First Impressions of ChatGPT’s Enhanced Voice Mode: Fun and a Little Scary
I leave ChatGPT Turn on enhanced voice mode when writing this article as an ambient AI Companion. Occasionally, I’ll ask it to provide a synonym for an overused word or some words of encouragement. About half an hour later, chat interrupted our silence and started talking to me in Spanish, without prompting. I chuckled a little and asked what was going on. “Just a little change? Gotta keep things interesting,” said ChatGPTnow back in English.

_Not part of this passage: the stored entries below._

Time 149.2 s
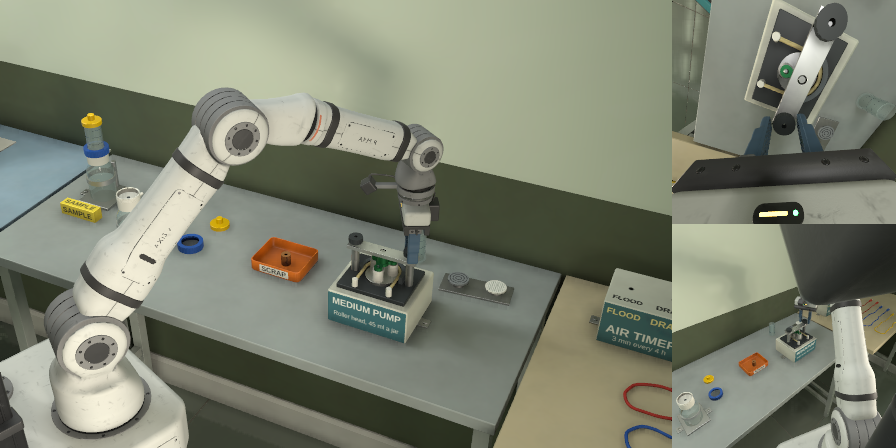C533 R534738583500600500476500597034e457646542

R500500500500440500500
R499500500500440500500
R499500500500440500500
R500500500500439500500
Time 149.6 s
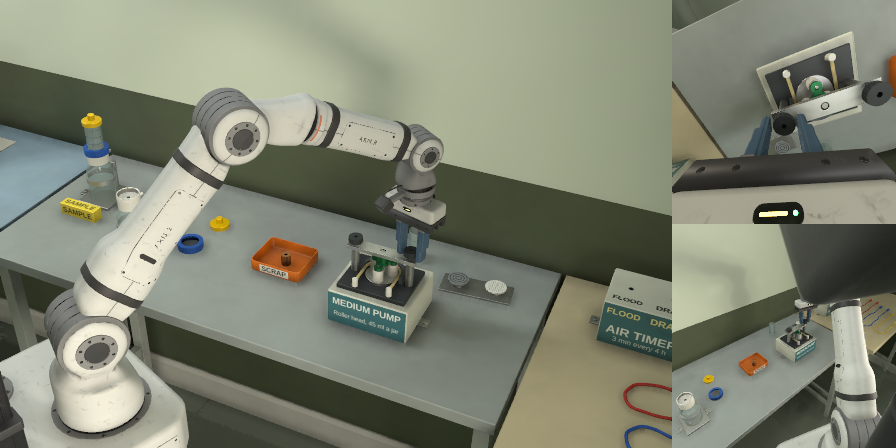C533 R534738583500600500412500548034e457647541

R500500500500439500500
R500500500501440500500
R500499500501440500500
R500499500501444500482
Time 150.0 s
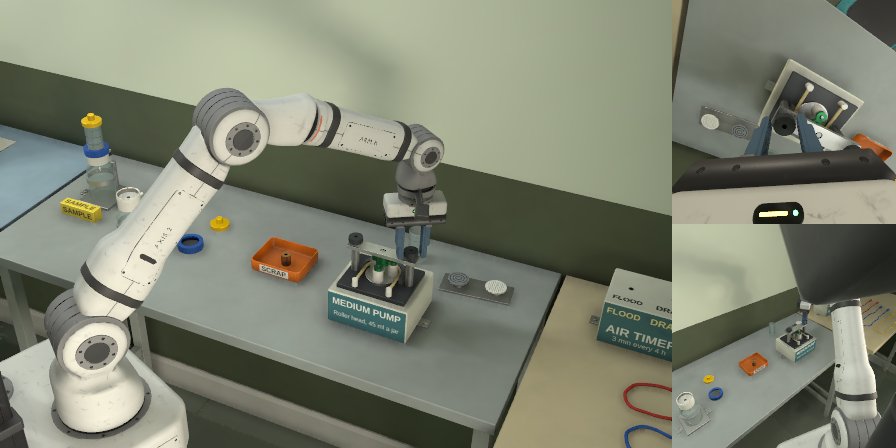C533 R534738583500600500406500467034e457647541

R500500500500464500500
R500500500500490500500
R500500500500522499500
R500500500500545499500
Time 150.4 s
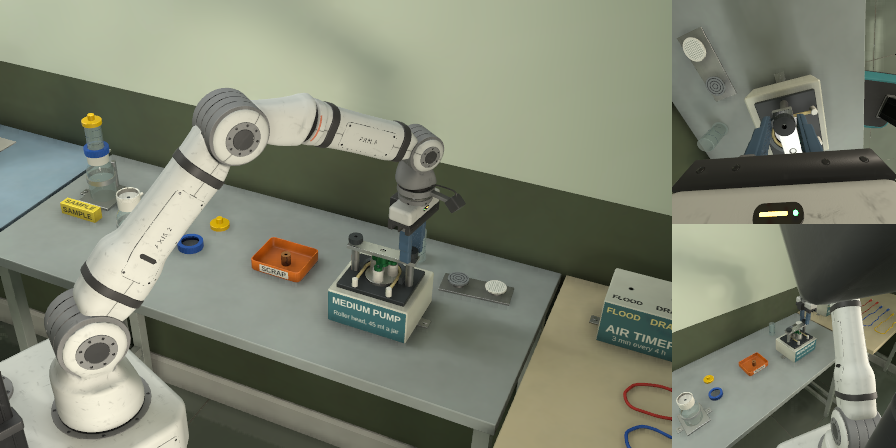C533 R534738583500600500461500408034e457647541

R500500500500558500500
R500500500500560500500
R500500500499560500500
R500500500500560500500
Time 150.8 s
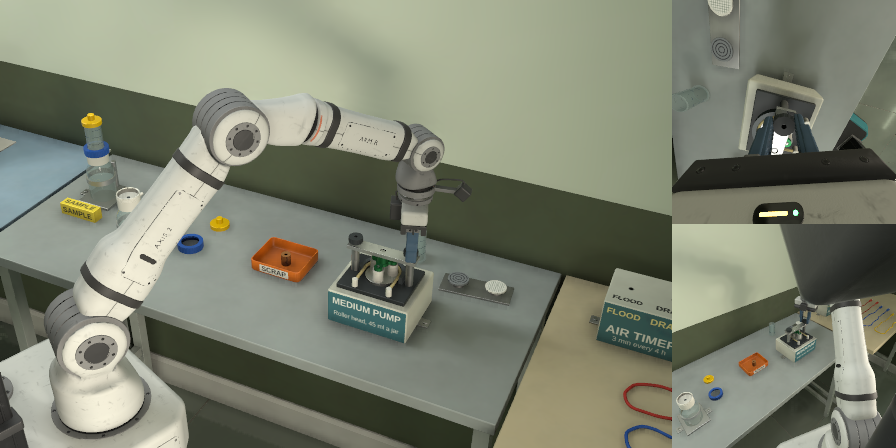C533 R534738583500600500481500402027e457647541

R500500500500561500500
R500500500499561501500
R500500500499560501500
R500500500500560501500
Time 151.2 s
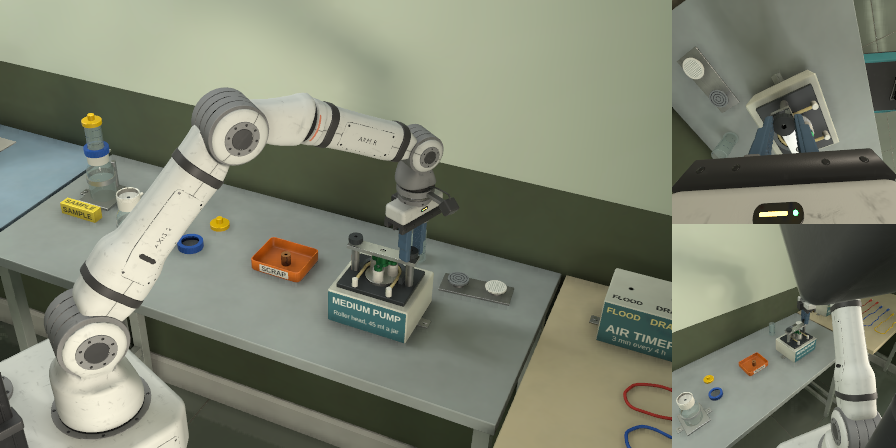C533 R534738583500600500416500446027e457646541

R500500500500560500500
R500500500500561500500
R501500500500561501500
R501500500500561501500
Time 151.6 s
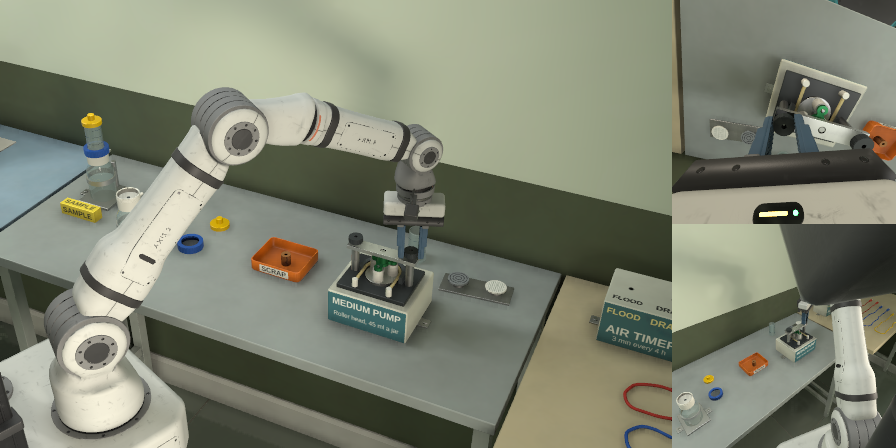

While testing Enhanced Voice Mode as part of the first alpha, my interactions with ChatGPT’s new audio feature were fun, messy, and surprisingly varied, though it’s worth noting that the features I had access to were only half of what OpenAI demonstrated at launch. GPT-4o Model in May. The view we saw in the livestream demo is now scheduled for release later, and the improved Sky voice, She performer Scarlett Johanssen pushes back has been removed from Enhanced Voice Mode and is no longer an option for users.
So how does it feel now? Right now, Advanced Voice Mode is reminiscent of when the original text-based ChatGPT was killed off, in late 2022. Sometimes it leads to unimpressive dead ends or becomes an AI cliché. But sometimes, low-latency conversations flow in a way that Apple’s Siri or Amazon’s Alexa never could for me, and I feel compelled to keep chatting for the fun of it. This is the kind of AI tool you’d show your loved ones on vacation for a laugh.
OpenAI gave some WIRED reporters access to the feature a week after the initial announcement but removed it the next morning, citing security concerns. Two months later, OpenAI soft-launched Enhanced Voice Mode to a small group of users and released GPT-4o system cardA technical document outlining the red team’s efforts, what the company considers to be a safety risk, and the mitigation steps the company has taken to minimize harm.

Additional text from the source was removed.